I am confused. I want to leave, but I no longer know how to do so gracefully. Clearly he has a regimen. From the looks of his slick and hollowed-out face, I estimate he has been in the sauna for at least three hours. If I leave now, he will understand. He will know it is not simply because I was made to feel uncomfortable or because he has detracted from my own karma with his practice. I may not have ridden it out to the lengths of, say, a Libertarian, but maybe at least to that of a Democrat. It would be all right. We have an African American president. I have simply had enough of the sauna. I will leave at the final emptying of his abdomen so as not to interrupt his Nirvana.
Without warning, he begins to make sharp, even bursts with his nose. I turn to look and see that his forehead is slightly bent forward and his eyes are closed. He increases in tempo until he is performing nearly three breaths per second. I have missed my opportunity. I wait for him to finish this respiratory miracle in the midst of the oppressive heat. My head is swirling now, having mastered nearly four whole minutes in the sauna of the North Boulder Rec Center. I wait for a pause in which to make my exit. But the pause doesn’t come. When he finishes his Breath of Fire, he pitches forward and umbrellas his Jesus hair over his toes. He groans with pleasure.

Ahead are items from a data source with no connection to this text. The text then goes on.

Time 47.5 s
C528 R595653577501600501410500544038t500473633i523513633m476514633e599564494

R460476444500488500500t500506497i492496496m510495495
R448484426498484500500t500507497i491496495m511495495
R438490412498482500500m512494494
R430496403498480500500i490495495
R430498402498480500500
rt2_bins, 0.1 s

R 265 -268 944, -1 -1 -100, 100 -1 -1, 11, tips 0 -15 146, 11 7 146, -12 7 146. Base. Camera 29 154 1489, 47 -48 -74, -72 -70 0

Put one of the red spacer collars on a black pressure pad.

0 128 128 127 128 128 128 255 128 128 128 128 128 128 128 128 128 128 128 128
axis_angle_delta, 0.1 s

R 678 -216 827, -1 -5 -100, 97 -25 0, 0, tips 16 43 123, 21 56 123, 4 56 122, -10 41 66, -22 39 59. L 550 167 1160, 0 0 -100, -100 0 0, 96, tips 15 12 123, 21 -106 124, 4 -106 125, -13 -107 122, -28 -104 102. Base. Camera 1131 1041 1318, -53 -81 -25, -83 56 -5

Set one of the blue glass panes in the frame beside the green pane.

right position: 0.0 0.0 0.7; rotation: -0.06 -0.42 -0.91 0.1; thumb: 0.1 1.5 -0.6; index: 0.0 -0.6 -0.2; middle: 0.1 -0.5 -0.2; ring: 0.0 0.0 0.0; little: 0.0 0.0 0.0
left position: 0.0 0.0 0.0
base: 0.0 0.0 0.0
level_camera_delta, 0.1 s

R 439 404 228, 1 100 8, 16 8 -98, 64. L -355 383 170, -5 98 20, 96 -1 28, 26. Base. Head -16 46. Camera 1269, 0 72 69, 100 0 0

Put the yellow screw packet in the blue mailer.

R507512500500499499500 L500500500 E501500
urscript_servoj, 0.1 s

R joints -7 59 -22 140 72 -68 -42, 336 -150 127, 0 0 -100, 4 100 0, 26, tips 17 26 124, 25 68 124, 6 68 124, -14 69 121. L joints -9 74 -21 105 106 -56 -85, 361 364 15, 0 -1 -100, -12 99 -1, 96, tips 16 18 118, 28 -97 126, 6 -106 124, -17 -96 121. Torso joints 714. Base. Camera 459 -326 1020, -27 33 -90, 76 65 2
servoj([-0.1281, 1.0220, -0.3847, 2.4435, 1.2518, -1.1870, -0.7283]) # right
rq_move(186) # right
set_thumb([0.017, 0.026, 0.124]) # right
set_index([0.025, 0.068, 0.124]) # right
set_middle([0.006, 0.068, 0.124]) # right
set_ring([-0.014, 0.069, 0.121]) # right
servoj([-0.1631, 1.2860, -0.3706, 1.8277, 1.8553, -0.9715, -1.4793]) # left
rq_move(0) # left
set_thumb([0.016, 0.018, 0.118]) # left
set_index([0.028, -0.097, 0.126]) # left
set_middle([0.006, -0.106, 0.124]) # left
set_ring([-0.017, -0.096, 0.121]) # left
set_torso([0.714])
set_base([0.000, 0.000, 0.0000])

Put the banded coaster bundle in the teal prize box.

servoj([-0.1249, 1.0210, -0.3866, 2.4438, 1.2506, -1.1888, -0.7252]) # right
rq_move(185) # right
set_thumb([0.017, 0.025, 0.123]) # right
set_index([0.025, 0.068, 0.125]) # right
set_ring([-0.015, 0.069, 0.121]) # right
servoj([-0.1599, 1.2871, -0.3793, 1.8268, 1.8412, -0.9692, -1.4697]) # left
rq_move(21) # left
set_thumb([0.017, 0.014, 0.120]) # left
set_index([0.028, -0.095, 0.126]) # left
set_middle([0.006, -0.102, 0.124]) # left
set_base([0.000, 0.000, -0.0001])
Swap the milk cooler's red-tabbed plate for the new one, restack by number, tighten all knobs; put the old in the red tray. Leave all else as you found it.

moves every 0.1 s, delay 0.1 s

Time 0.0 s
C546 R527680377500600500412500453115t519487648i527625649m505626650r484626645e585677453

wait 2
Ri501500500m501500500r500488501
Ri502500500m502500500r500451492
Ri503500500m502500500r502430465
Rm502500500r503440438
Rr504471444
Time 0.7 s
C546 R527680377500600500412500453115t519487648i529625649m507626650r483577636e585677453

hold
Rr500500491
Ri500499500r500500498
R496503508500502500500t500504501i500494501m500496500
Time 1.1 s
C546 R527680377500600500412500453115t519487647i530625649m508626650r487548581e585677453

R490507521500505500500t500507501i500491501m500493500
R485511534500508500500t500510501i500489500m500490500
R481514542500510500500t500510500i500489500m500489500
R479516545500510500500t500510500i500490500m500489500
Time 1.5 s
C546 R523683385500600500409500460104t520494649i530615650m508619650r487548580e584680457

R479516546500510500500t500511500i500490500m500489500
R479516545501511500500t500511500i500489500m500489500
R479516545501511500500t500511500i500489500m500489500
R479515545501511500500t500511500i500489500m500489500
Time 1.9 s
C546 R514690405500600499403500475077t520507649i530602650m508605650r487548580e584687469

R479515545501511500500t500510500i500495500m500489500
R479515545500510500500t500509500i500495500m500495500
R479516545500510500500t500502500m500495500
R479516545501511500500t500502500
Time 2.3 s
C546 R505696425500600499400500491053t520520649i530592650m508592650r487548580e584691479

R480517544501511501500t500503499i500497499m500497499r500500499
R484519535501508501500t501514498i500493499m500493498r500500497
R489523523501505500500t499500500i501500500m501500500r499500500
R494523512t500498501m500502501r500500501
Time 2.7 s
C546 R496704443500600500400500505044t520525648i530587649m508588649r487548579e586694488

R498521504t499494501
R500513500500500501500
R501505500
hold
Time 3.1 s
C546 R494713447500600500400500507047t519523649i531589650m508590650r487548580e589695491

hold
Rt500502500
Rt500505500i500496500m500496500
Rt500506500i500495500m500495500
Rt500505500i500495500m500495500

Not enlightened, I realize then. Asshole.
The thought alights on my shoulders like a lotus petal caught and fallen in the morning breeze. I can not believe I did not see it earlier. He wants me to leave. The entire time he has been trying to make me uncomfortable so that he can be alone. So that he can have the sauna of the North Boulder Rec Center all to himself. Right on cue, he begins gyrating his hips in slow, large circles with his head now thrown back to get a better look at eternity through the planks in the ceiling.
I hold my eyelids open with effort and watch him as he stirs the heat slowly with his kundalini. Suddenly he stops and looks my way. I look back at the door.
All this time I have been secretly admiring his lack of ego—his ability to break the social mores of the sauna-elevator classification—when in reality he is trying to drive me out of the sauna. His sauna.
I continue to stare at the door as his egoless ego bores a prana-shaped hole into my psyche. He has declared war.
It is enough. All at once, I give in to the heat and let my eyelids fall like a tankini over a stretched out stomach. I lean my head back against the wall for support—for when the unconsciousness will soon overtake me—and smile, just as somewhere in the background, the elevator musak switches tunes to that of a desperate om.